70 ans – de la Lingiade à la Gymnaestrada

Mais au fait, d'où vient le terme Gymnaestrada ? L'expression est née de l'association Gymna (pour gymnastique) et d'Estrada (pour estrade), ce qui a donné, dès 1949, l'estrade de la gymnastique. La première Gymnaestrada a eu lieu en 1953 à Rotterdam.

Ont suivi Zagreb (1957), Stuttgart (1961), Vienne (1965), Bâle (1969), Berlin (1975) et Zurich (1982). Avec Herning (1987), c'est la plus petite à ce jour qui a accueilli des gymnastes du monde entier. 2011 Lausanne, 2015 Helsinki et 2019 Dornbirn sont les trois dernières villes hôtes.
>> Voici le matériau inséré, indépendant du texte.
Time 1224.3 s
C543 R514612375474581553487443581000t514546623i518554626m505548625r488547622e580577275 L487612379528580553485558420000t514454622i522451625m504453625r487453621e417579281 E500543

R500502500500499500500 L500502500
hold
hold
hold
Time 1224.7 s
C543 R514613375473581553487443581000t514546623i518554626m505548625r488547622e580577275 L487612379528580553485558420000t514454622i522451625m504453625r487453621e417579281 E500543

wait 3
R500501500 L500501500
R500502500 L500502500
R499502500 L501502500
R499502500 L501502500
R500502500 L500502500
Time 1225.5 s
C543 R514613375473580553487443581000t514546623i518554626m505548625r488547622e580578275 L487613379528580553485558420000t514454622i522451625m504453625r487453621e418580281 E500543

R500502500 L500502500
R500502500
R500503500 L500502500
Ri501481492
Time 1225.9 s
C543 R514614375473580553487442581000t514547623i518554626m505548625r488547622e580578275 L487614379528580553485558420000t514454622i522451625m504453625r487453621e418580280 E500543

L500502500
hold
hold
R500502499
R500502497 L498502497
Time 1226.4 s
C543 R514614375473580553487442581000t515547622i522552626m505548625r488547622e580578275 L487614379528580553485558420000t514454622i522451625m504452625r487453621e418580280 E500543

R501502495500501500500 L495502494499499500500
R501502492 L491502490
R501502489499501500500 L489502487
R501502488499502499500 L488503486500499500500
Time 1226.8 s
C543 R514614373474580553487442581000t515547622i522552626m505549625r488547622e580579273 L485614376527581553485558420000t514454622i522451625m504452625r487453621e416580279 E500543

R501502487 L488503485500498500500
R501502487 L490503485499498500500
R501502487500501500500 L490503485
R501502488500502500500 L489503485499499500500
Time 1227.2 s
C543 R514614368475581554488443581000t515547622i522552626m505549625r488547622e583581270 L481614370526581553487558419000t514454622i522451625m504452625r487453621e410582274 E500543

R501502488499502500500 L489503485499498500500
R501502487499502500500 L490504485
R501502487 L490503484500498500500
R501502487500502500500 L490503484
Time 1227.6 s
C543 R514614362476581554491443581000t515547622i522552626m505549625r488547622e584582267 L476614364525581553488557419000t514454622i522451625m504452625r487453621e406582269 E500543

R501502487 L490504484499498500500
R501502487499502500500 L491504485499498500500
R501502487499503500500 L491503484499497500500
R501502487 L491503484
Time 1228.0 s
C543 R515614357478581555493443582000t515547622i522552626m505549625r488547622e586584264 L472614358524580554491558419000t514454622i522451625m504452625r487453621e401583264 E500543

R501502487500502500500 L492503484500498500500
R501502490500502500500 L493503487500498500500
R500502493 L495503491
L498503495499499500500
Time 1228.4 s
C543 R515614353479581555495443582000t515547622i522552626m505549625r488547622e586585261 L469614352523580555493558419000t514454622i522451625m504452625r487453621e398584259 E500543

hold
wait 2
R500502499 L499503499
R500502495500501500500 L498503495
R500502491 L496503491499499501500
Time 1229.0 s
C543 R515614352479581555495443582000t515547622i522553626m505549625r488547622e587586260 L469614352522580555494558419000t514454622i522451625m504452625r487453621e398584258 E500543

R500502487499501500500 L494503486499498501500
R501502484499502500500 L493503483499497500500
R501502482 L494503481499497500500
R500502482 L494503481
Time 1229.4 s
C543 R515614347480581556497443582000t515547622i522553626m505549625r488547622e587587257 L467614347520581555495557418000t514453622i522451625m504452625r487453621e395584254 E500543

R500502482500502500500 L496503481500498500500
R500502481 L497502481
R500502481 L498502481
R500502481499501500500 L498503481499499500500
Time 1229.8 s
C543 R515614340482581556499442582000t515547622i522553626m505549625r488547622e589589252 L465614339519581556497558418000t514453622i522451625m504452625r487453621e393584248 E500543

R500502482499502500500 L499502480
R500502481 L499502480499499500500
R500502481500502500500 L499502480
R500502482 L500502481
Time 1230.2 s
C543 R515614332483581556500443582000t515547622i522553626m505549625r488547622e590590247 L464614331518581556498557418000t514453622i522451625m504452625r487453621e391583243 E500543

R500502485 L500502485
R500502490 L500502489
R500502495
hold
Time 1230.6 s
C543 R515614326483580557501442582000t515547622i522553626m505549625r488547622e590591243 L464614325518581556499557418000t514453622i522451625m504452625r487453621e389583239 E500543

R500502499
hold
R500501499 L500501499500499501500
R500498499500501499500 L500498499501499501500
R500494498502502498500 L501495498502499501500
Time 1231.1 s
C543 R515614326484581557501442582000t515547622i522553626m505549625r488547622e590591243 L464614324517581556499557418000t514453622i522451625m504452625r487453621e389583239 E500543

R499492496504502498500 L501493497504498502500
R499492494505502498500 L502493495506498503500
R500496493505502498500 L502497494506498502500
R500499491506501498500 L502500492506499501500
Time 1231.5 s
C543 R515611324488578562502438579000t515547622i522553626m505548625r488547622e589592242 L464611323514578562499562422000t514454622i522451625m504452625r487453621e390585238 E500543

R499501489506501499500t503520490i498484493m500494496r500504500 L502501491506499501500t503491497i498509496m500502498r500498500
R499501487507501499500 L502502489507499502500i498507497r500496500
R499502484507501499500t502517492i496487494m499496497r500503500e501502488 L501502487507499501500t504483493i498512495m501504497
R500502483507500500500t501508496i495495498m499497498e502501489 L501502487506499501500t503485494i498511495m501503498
En 2023, ce sera le tour d'Amsterdam. La grande fête mondiale de la gymnastique s'est déjà tenue à trois reprises en Allemagne, en Autriche et en Suisse et à deux reprises aux Pays-Bas. Les pays de l'Europe du Nord l'ont organisée à trois reprises (voir composition «En un coup d'œil»). Ceux qui prétendent que la Gymnaestrada mondiale est internationale mais plutôt européenne n'ont pas tout à fait tort.

C'est en Suède que tout a débuté
Les véritables débuts de la Gymnaestrada datent de 1949, en Suède, à l'occasion du 100e anniversaire de son grand «père de la gymnastique» Pehr Henrik Ling, où la gymnastique «suédoise» a organisé une fête mondiale de la gymnastique. La manifestation prit le nom de Lingiade en l'honneur de Pehr Henrik Ling et 30 rassembla 30 pays. Après l'échec financier de la 2e Lingiade et le suicide (de chagrin) du président du CO d'alors, le Hollandais Johan François Sommer (ancien vice-président de la Fédération internationale de gymnastique FIG) reprit la philosophie d'une «fête mondiale de la gymnastique sans vainqueurs».

Objectifs de la Gymnaestrada
C'est Sommer qui est à l'origine de l'intégration de la Gymnaestrada dans le programme des manifestations de la FIG. La manifestation internationale de sport de masse sans notes ni classements poursuit les objectifs suivants, sans cesse remaniés au fil du temps : faire connaître les valeurs et la diversité de la gymnastique générale (sport de masse), favoriser la large diffusion de la gymnastique générale, inciter les fédérations nationales à travailler de manière ciblée, susciter la joie de faire de l'exercice et encourager l'activité individuelle, montrer les différentes manières de s'exercer et transmettre des idées, représenter les derniers développements et évolutions de la gymnastique générale, informer et former les dirigeants, rassembler des gymnastes de tous les pays du monde comme contribution à la compréhension entre les peuples et, enfin, représenter et faire connaître la gymnastique générale auprès du grand public. Les objectifs ont fait leurs preuves depuis longtemps et ils sont vécus par les gymnastes des pays en lice : personne ne veut de classements, les seuls applaudissements au terme des représentations ont valeur de récompense.